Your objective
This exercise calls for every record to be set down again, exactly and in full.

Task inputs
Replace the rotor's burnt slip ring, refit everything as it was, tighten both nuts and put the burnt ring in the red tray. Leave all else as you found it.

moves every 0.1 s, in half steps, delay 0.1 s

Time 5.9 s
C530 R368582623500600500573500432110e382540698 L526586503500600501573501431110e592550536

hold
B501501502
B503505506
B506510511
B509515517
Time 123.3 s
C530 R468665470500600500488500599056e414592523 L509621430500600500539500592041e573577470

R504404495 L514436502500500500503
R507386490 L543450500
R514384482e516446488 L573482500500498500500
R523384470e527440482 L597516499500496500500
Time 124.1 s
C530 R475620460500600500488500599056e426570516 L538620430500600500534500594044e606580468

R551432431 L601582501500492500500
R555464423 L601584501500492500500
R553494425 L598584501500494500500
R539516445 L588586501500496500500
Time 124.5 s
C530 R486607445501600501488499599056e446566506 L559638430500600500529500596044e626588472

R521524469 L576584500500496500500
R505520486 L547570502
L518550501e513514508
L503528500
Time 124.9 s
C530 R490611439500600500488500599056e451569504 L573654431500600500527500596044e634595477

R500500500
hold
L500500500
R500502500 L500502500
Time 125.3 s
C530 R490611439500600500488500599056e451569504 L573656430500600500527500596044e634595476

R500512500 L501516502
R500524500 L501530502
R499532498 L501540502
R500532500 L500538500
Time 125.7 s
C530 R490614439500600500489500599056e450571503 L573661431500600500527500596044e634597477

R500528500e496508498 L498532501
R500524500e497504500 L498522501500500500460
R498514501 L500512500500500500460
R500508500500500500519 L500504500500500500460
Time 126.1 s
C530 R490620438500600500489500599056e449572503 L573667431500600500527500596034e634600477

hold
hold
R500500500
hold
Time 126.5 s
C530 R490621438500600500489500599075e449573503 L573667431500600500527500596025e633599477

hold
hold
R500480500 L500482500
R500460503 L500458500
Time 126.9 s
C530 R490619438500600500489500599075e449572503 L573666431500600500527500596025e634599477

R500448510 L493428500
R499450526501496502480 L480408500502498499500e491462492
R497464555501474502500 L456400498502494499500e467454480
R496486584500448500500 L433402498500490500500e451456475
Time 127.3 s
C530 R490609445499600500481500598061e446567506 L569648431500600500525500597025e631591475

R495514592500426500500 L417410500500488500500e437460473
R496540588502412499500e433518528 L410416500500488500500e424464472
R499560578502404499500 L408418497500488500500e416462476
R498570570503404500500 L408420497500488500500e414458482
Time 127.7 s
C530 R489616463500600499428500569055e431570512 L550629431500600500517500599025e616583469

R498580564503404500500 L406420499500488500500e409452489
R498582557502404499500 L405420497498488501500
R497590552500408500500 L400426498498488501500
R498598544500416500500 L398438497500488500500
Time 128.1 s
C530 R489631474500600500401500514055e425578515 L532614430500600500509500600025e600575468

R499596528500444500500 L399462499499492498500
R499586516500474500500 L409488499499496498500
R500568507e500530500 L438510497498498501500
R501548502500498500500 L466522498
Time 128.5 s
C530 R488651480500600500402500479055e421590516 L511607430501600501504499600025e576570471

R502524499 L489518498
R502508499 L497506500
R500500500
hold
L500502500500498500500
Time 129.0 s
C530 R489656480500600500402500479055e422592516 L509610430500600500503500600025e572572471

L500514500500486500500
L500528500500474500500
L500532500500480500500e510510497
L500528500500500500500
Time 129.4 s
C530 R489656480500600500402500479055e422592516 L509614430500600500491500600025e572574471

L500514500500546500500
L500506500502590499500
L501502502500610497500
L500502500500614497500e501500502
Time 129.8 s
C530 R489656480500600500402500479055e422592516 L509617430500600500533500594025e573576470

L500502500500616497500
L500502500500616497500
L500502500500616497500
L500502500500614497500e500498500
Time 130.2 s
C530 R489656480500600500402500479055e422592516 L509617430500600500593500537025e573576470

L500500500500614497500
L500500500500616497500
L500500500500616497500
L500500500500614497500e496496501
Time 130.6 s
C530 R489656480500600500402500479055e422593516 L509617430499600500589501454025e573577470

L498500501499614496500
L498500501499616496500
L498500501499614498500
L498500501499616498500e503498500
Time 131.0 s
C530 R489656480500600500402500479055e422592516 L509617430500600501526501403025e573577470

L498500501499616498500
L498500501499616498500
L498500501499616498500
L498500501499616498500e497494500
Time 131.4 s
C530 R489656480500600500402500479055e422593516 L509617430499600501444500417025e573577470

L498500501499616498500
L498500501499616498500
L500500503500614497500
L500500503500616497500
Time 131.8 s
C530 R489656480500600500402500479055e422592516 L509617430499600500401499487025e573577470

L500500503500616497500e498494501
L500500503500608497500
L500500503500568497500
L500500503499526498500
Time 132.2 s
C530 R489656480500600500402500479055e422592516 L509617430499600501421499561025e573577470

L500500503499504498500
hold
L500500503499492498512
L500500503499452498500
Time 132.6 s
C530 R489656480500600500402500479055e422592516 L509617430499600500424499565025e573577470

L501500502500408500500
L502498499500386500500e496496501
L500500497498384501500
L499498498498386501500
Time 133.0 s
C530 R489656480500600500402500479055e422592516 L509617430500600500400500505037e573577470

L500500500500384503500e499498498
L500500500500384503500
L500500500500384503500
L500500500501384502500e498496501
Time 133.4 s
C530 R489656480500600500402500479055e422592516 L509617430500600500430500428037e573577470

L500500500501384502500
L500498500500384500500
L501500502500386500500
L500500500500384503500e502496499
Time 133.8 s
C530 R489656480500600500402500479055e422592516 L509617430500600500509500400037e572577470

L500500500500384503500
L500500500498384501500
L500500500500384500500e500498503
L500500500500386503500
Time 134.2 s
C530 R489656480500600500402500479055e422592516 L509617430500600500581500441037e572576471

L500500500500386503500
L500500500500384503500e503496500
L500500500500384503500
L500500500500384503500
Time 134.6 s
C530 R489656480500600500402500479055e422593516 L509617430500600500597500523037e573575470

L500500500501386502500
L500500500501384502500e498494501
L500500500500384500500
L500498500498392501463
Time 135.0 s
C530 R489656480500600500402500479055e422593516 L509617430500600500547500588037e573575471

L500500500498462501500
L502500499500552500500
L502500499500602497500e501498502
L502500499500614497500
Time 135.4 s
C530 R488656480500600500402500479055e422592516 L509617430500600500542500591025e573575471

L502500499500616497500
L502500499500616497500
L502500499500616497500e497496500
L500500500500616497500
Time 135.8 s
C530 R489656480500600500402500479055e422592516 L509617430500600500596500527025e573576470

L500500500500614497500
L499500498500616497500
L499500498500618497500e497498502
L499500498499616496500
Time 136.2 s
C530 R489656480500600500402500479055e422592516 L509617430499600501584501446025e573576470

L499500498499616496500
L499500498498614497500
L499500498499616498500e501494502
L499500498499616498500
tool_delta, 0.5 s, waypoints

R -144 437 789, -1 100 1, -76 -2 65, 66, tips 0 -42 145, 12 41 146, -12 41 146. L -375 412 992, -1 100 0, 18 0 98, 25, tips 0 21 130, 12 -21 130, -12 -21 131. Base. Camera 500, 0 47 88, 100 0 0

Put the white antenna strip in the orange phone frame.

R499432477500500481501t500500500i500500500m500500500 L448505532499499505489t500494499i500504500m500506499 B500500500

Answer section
Replace the rotor's burnt slip ring, refit everything as it was, tighten both nuts and put the burnt ring in the red tray. Leave all else as you found it.

moves every 0.1 s, in half steps, delay 0.1 s

Time 5.9 s
C530 R368582623500600500573500432110e382540698 L526586503500600501573501431110e592550536

hold
B501501502
B503505506
B506510511
B509515517
Time 123.3 s
C530 R468665470500600500488500599056e414592523 L509621430500600500539500592041e573577470

R504404495 L514436502500500500503
R507386490 L543450500
R514384482e516446488 L573482500500498500500
R523384470e527440482 L597516499500496500500
Time 124.1 s
C530 R475620460500600500488500599056e426570516 L538620430500600500534500594044e606580468

R551432431 L601582501500492500500
R555464423 L601584501500492500500
R553494425 L598584501500494500500
R539516445 L588586501500496500500
Time 124.5 s
C530 R486607445501600501488499599056e446566506 L559638430500600500529500596044e626588472

R521524469 L576584500500496500500
R505520486 L547570502
L518550501e513514508
L503528500
Time 124.9 s
C530 R490611439500600500488500599056e451569504 L573654431500600500527500596044e634595477

R500500500
hold
L500500500
R500502500 L500502500
Time 125.3 s
C530 R490611439500600500488500599056e451569504 L573656430500600500527500596044e634595476

R500512500 L501516502
R500524500 L501530502
R499532498 L501540502
R500532500 L500538500
Time 125.7 s
C530 R490614439500600500489500599056e450571503 L573661431500600500527500596044e634597477

R500528500e496508498 L498532501
R500524500e497504500 L498522501500500500460
R498514501 L500512500500500500460
R500508500500500500519 L500504500500500500460
Time 126.1 s
C530 R490620438500600500489500599056e449572503 L573667431500600500527500596034e634600477

hold
hold
R500500500
hold
Time 126.5 s
C530 R490621438500600500489500599075e449573503 L573667431500600500527500596025e633599477

hold
hold
R500480500 L500482500
R500460503 L500458500
Time 126.9 s
C530 R490619438500600500489500599075e449572503 L573666431500600500527500596025e634599477

R500448510 L493428500
R499450526501496502480 L480408500502498499500e491462492
R497464555501474502500 L456400498502494499500e467454480
R496486584500448500500 L433402498500490500500e451456475
Time 127.3 s
C530 R490609445499600500481500598061e446567506 L569648431500600500525500597025e631591475

R495514592500426500500 L417410500500488500500e437460473
R496540588502412499500e433518528 L410416500500488500500e424464472
R499560578502404499500 L408418497500488500500e416462476
R498570570503404500500 L408420497500488500500e414458482
Time 127.7 s
C530 R489616463500600499428500569055e431570512 L550629431500600500517500599025e616583469

R498580564503404500500 L406420499500488500500e409452489
R498582557502404499500 L405420497498488501500
R497590552500408500500 L400426498498488501500
R498598544500416500500 L398438497500488500500
Time 128.1 s
C530 R489631474500600500401500514055e425578515 L532614430500600500509500600025e600575468

R499596528500444500500 L399462499499492498500
R499586516500474500500 L409488499499496498500
R500568507e500530500 L438510497498498501500
R501548502500498500500 L466522498
Time 128.5 s
C530 R488651480500600500402500479055e421590516 L511607430501600501504499600025e576570471

R502524499 L489518498
R502508499 L497506500
R500500500
hold
L500502500500498500500
Time 129.0 s
C530 R489656480500600500402500479055e422592516 L509610430500600500503500600025e572572471

L500514500500486500500
L500528500500474500500
L500532500500480500500e510510497
L500528500500500500500
Time 129.4 s
C530 R489656480500600500402500479055e422592516 L509614430500600500491500600025e572574471

L500514500500546500500
L500506500502590499500
L501502502500610497500
L500502500500614497500e501500502
Time 129.8 s
C530 R489656480500600500402500479055e422592516 L509617430500600500533500594025e573576470

L500502500500616497500
L500502500500616497500
L500502500500616497500
L500502500500614497500e500498500
Time 130.2 s
C530 R489656480500600500402500479055e422592516 L509617430500600500593500537025e573576470

L500500500500614497500
L500500500500616497500
L500500500500616497500
L500500500500614497500e496496501
Time 130.6 s
C530 R489656480500600500402500479055e422593516 L509617430499600500589501454025e573577470

L498500501499614496500
L498500501499616496500
L498500501499614498500
L498500501499616498500e503498500
Time 131.0 s
C530 R489656480500600500402500479055e422592516 L509617430500600501526501403025e573577470

L498500501499616498500
L498500501499616498500
L498500501499616498500
L498500501499616498500e497494500
Time 131.4 s
C530 R489656480500600500402500479055e422593516 L509617430499600501444500417025e573577470

L498500501499616498500
L498500501499616498500
L500500503500614497500
L500500503500616497500
Time 131.8 s
C530 R489656480500600500402500479055e422592516 L509617430499600500401499487025e573577470

L500500503500616497500e498494501
L500500503500608497500
L500500503500568497500
L500500503499526498500
Time 132.2 s
C530 R489656480500600500402500479055e422592516 L509617430499600501421499561025e573577470

L500500503499504498500
hold
L500500503499492498512
L500500503499452498500
Time 132.6 s
C530 R489656480500600500402500479055e422592516 L509617430499600500424499565025e573577470

L501500502500408500500
L502498499500386500500e496496501
L500500497498384501500
L499498498498386501500
Time 133.0 s
C530 R489656480500600500402500479055e422592516 L509617430500600500400500505037e573577470

L500500500500384503500e499498498
L500500500500384503500
L500500500500384503500
L500500500501384502500e498496501
Time 133.4 s
C530 R489656480500600500402500479055e422592516 L509617430500600500430500428037e573577470

L500500500501384502500
L500498500500384500500
L501500502500386500500
L500500500500384503500e502496499
Time 133.8 s
C530 R489656480500600500402500479055e422592516 L509617430500600500509500400037e572577470

L500500500500384503500
L500500500498384501500
L500500500500384500500e500498503
L500500500500386503500
Time 134.2 s
C530 R489656480500600500402500479055e422592516 L509617430500600500581500441037e572576471

L500500500500386503500
L500500500500384503500e503496500
L500500500500384503500
L500500500500384503500
Time 134.6 s
C530 R489656480500600500402500479055e422593516 L509617430500600500597500523037e573575470

L500500500501386502500
L500500500501384502500e498494501
L500500500500384500500
L500498500498392501463
Time 135.0 s
C530 R489656480500600500402500479055e422593516 L509617430500600500547500588037e573575471

L500500500498462501500
L502500499500552500500
L502500499500602497500e501498502
L502500499500614497500
Time 135.4 s
C530 R488656480500600500402500479055e422592516 L509617430500600500542500591025e573575471

L502500499500616497500
L502500499500616497500
L502500499500616497500e497496500
L500500500500616497500
Time 135.8 s
C530 R489656480500600500402500479055e422592516 L509617430500600500596500527025e573576470

L500500500500614497500
L499500498500616497500
L499500498500618497500e497498502
L499500498499616496500
Time 136.2 s
C530 R489656480500600500402500479055e422592516 L509617430499600501584501446025e573576470

L499500498499616496500
L499500498498614497500
L499500498499616498500e501494502
L499500498499616498500
tool_delta, 0.5 s, waypoints

R -144 437 789, -1 100 1, -76 -2 65, 66, tips 0 -42 145, 12 41 146, -12 41 146. L -375 412 992, -1 100 0, 18 0 98, 25, tips 0 21 130, 12 -21 130, -12 -21 131. Base. Camera 500, 0 47 88, 100 0 0

Put the white antenna strip in the orange phone frame.

R499432477500500481501t500500500i500500500m500500500 L448505532499499505489t500494499i500504500m500506499 B500500500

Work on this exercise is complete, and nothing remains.